Numerous studies have highlighted the importance of U.S. students’ math achievement, and now math teachers have a new resource, aligned with the Common Core standards and available free of charge, that might help them teach abstract math lessons.
Launched on Jan. 18, Wolfram Alpha’s Wolfram Education Portal is a free website, currently in beta testing, that offers teaching tools and materials such as an interactive textbook, lesson plans aligned with the Common Core State Standards, and supplemental materials that include demonstrations, widgets, and videos.
Wolfram Alpha, created by noted scientist Stephen Wolfram, is a free research website powered by a computational knowledge engine that generates answers to questions in real time by doing calculations on its own vast internal knowledge base. The site’s Education Portal contains full materials for algebra and selected materials for calculus, but it will continue to grow and include more materials. Wolfram plans to expand the Education Portal to include community features, problem generators, web-based course apps, and the ability to create personalized content.
Crystal Fantry, senior education specialist at Wolfram, said the resource offers “some of the most dynamic teaching and learning tools available.”
Wolfram worked with the nonprofit CK-12 Foundation to develop the interactive textbook. The CK-12 Foundation aims to produce free and open-source K-12 materials aligned with state curriculum standards and customized to meet students’ and teachers’ needs.
The foundation’s FlexBook platform is an open-content, web-based collaborative model. FlexBooks are up-to-date, standards-aligned, and customizable by subject, language, and level of difficulty. They also are self-publishable, giving teachers the flexibility to create tailored educational content for their students.
Wolfram’s new Algebra textbook takes CK-12’s Algebra I FlexBook and makes it dynamic with Wolfram technologies, including Wolfram Alpha widgets, links, interactive demonstrations created in Mathematica, and the Computable Document Format.

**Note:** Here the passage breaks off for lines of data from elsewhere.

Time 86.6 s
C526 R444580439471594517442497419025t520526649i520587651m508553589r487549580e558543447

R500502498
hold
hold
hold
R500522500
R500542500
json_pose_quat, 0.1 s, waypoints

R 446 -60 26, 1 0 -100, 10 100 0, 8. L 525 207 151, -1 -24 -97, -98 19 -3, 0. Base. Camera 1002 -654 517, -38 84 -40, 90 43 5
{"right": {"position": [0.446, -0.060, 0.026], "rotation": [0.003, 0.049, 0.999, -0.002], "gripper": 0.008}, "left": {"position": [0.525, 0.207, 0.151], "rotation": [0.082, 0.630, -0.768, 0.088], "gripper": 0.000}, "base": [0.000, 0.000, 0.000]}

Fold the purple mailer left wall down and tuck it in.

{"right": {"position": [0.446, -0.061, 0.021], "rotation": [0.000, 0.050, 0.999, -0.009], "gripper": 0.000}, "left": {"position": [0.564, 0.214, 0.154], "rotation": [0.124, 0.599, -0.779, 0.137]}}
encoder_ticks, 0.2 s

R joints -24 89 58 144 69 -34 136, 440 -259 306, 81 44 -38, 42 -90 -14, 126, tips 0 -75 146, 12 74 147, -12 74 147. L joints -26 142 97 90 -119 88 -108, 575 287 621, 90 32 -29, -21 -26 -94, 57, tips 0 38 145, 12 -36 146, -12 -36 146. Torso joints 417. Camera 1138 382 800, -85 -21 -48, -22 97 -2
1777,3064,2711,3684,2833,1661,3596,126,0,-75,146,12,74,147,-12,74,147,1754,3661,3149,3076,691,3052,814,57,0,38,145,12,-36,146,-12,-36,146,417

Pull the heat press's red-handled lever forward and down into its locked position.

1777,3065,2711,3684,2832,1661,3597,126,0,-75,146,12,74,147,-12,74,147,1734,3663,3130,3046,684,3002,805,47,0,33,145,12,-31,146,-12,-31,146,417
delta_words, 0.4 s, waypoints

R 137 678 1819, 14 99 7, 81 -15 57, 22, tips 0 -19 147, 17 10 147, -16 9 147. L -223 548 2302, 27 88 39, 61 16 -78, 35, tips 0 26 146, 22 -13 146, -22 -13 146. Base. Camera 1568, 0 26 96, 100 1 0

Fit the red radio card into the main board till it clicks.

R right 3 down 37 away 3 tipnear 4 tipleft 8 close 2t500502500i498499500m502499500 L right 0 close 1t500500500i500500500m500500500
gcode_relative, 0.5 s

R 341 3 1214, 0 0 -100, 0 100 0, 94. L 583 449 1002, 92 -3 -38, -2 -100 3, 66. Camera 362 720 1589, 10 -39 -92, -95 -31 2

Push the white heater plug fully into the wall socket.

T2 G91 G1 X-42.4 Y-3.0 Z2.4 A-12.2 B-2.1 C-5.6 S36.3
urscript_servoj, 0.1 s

A number of initiatives are cropping up to help teachers and students succeed in math instruction and learning.
A program at Western Kentucky University (WKU) is helping some elementary school teachers enhance how they teach math and use more technology in the classroom.
The three-year Math and Technology Leadership Academy, which wrapped up its first year in May, aims to give teachers new ideas and better teaching methods.
A $500,000 grant from the Toyota USA Foundation helps cover teachers’ course fees and allows WKU faculty members to run the academy.
In addition to graduate-level online classes, teachers routinely attend seminars led by education experts and university professors. It comes at a time when educators are emphasizing the importance of math and technology.
And national movement 100Kin10 aims to increase the supply of math and science teachers and retain excellent teachers currently in U.S. classrooms by preparing 100,000 new math and science teachers over the next 10 years.
The initiative was sparked by President Obama’s 2011 State of the Union speech, in which he called for an increase in the number and quality of science, technology, engineering, and math (STEM) teachers, and by the impending retirement of thousands of STEM teachers over the next few years.